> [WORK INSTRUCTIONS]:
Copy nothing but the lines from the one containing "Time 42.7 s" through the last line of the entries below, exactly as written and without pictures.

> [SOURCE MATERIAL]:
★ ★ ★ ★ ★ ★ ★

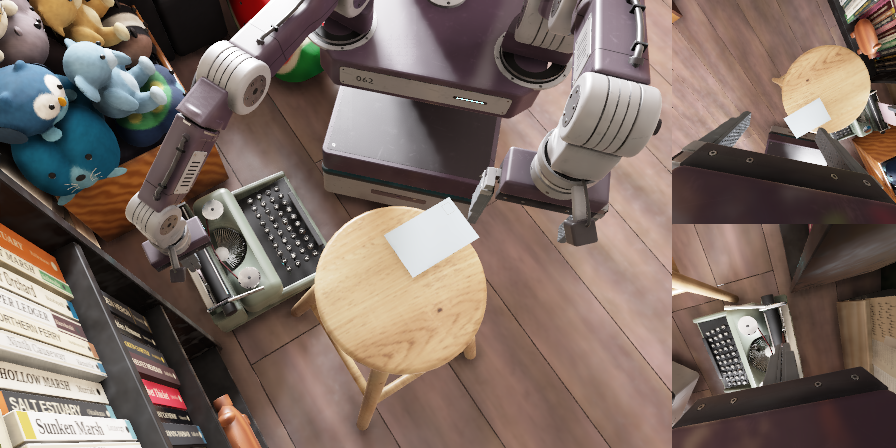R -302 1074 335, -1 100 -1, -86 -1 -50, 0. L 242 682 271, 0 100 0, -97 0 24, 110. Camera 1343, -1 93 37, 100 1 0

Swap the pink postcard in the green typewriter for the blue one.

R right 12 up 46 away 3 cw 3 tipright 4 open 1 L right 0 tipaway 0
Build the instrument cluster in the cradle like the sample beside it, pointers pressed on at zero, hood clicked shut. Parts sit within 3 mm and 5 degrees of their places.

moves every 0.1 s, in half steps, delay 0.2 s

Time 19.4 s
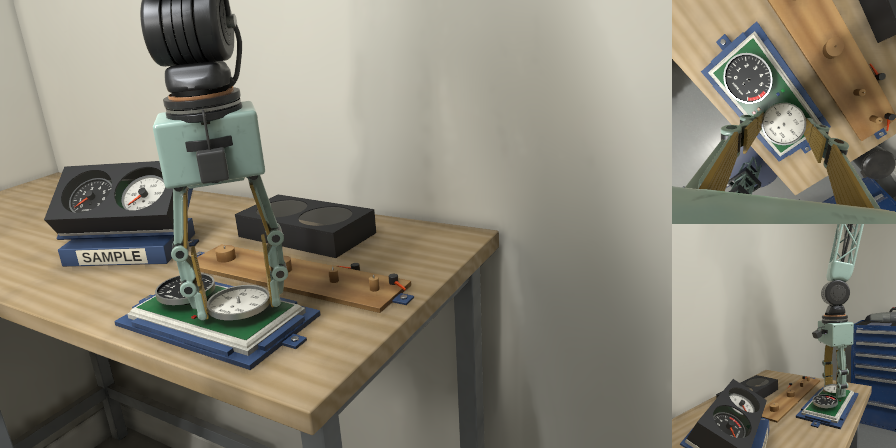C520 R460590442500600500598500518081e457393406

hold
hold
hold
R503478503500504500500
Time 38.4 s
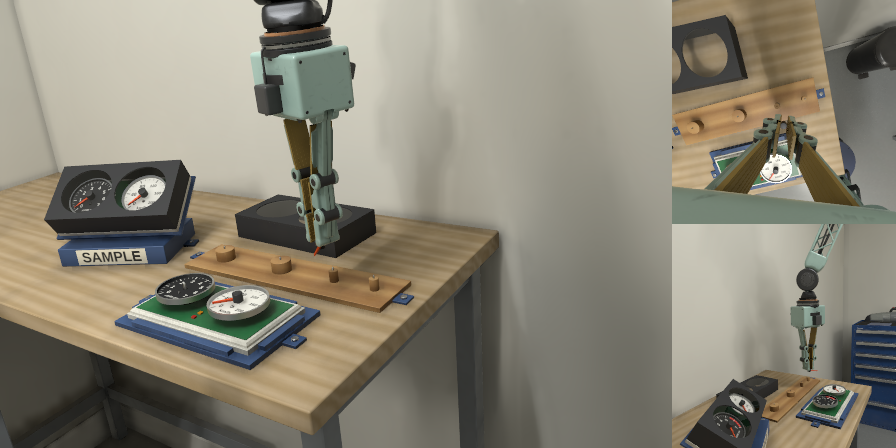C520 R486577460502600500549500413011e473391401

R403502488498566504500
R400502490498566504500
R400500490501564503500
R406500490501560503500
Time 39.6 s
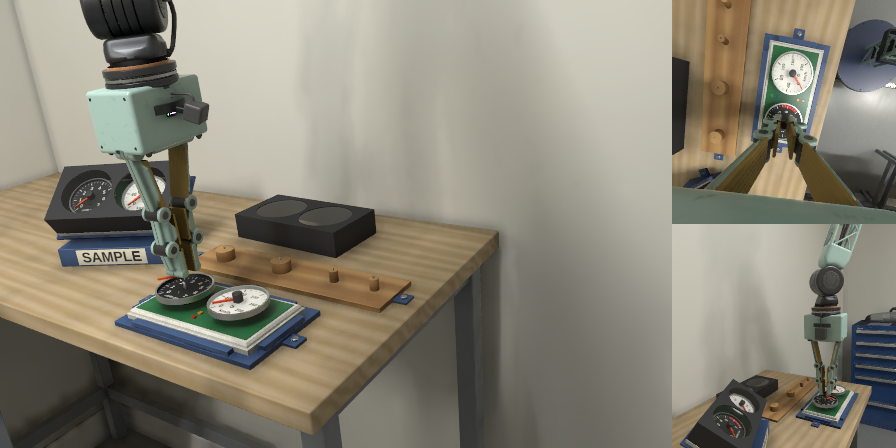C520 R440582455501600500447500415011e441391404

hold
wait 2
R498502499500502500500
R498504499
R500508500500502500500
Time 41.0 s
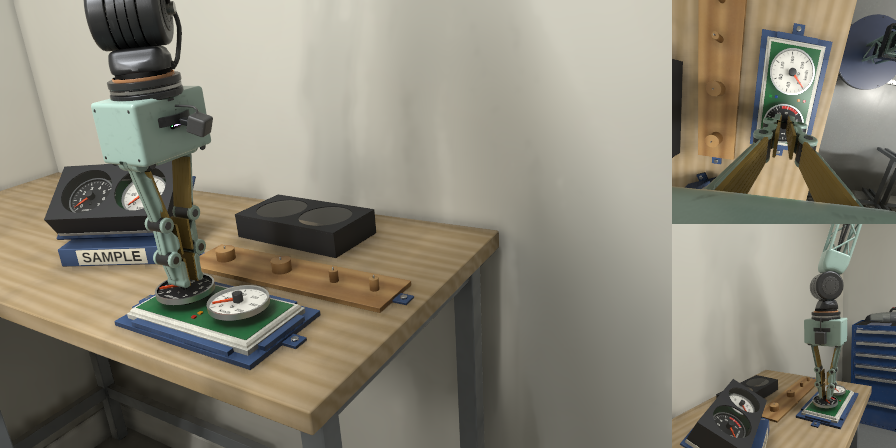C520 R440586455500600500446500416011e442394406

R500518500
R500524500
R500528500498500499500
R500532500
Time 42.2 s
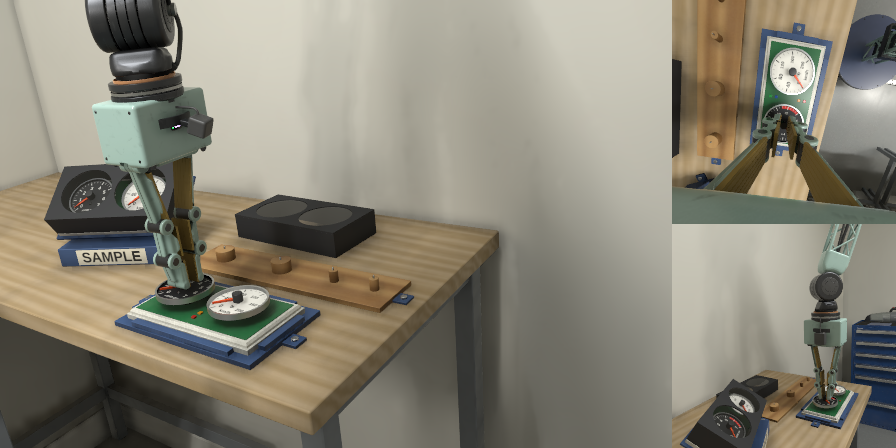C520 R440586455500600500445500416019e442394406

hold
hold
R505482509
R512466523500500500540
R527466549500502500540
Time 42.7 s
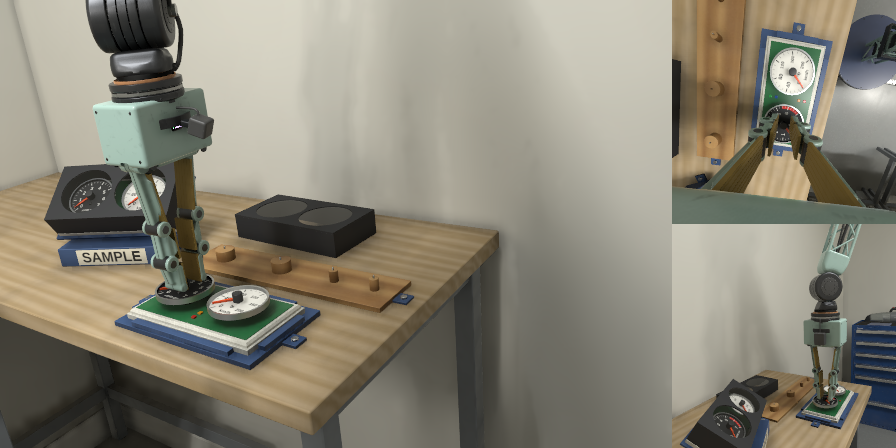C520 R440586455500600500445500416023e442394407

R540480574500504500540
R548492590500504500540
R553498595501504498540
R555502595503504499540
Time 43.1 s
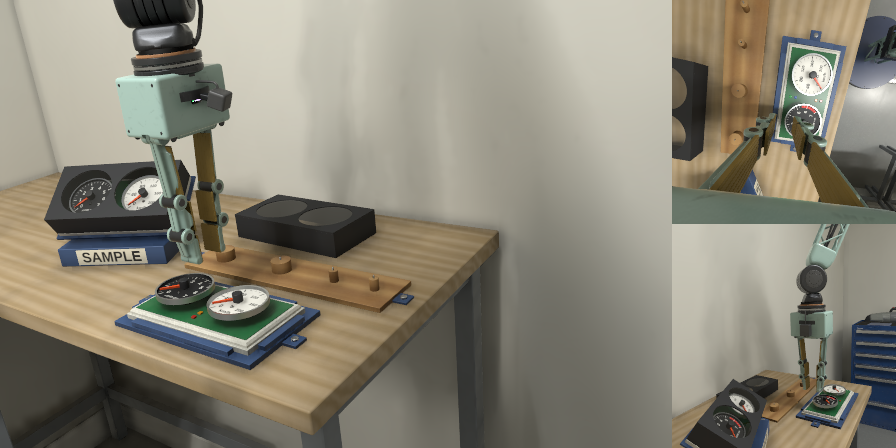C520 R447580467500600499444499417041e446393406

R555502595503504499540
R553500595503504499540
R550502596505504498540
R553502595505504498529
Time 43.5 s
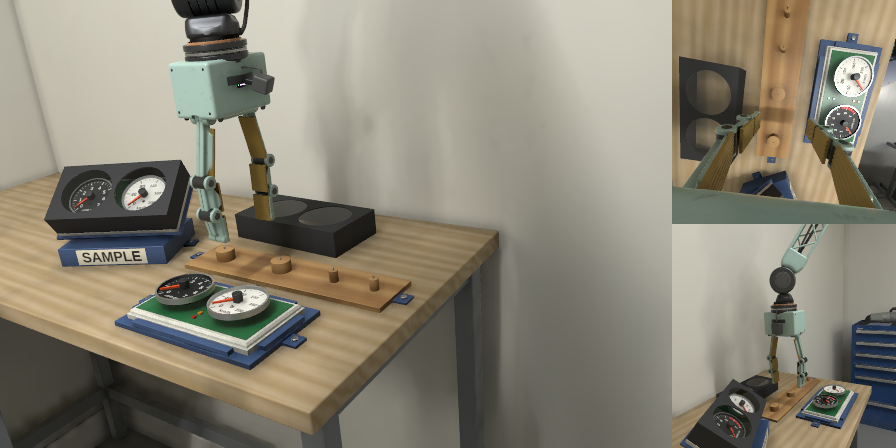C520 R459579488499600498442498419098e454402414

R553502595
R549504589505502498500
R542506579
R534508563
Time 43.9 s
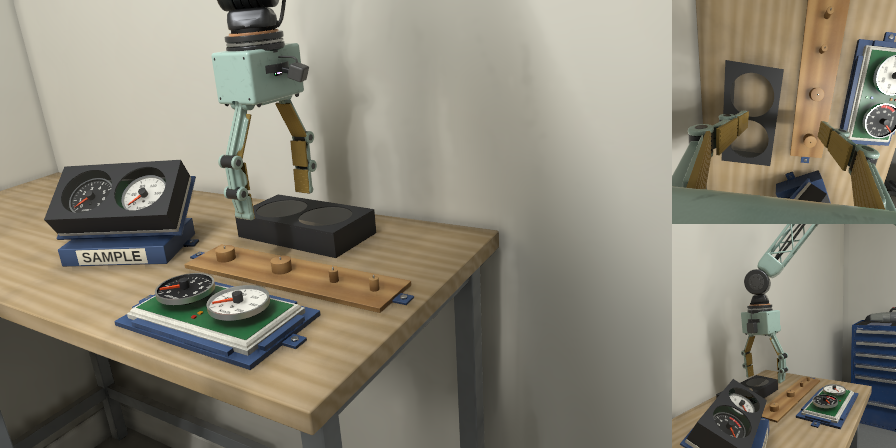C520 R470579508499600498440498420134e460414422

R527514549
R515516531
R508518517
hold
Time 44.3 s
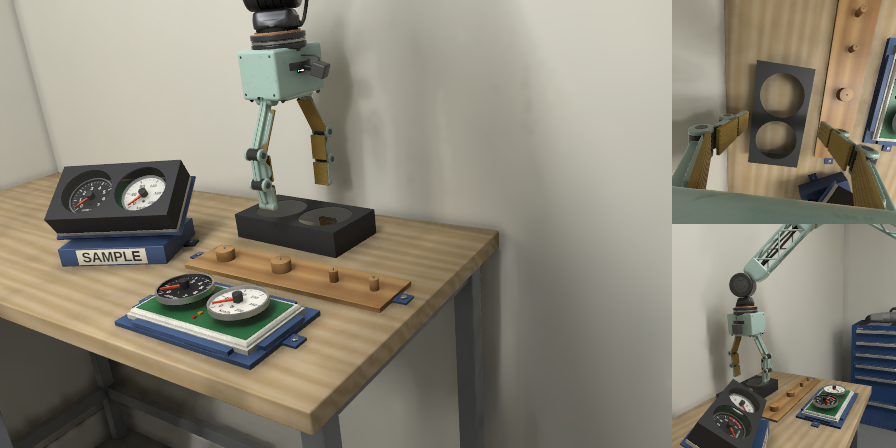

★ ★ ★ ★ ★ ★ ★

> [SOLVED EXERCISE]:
Time 42.7 s
C520 R440586455500600500445500416023e442394407

R540480574500504500540
R548492590500504500540
R553498595501504498540
R555502595503504499540
Time 43.1 s
C520 R447580467500600499444499417041e446393406

R555502595503504499540
R553500595503504499540
R550502596505504498540
R553502595505504498529
Time 43.5 s
C520 R459579488499600498442498419098e454402414

R553502595
R549504589505502498500
R542506579
R534508563
Time 43.9 s
C520 R470579508499600498440498420134e460414422

R527514549
R515516531
R508518517
hold
Time 44.3 s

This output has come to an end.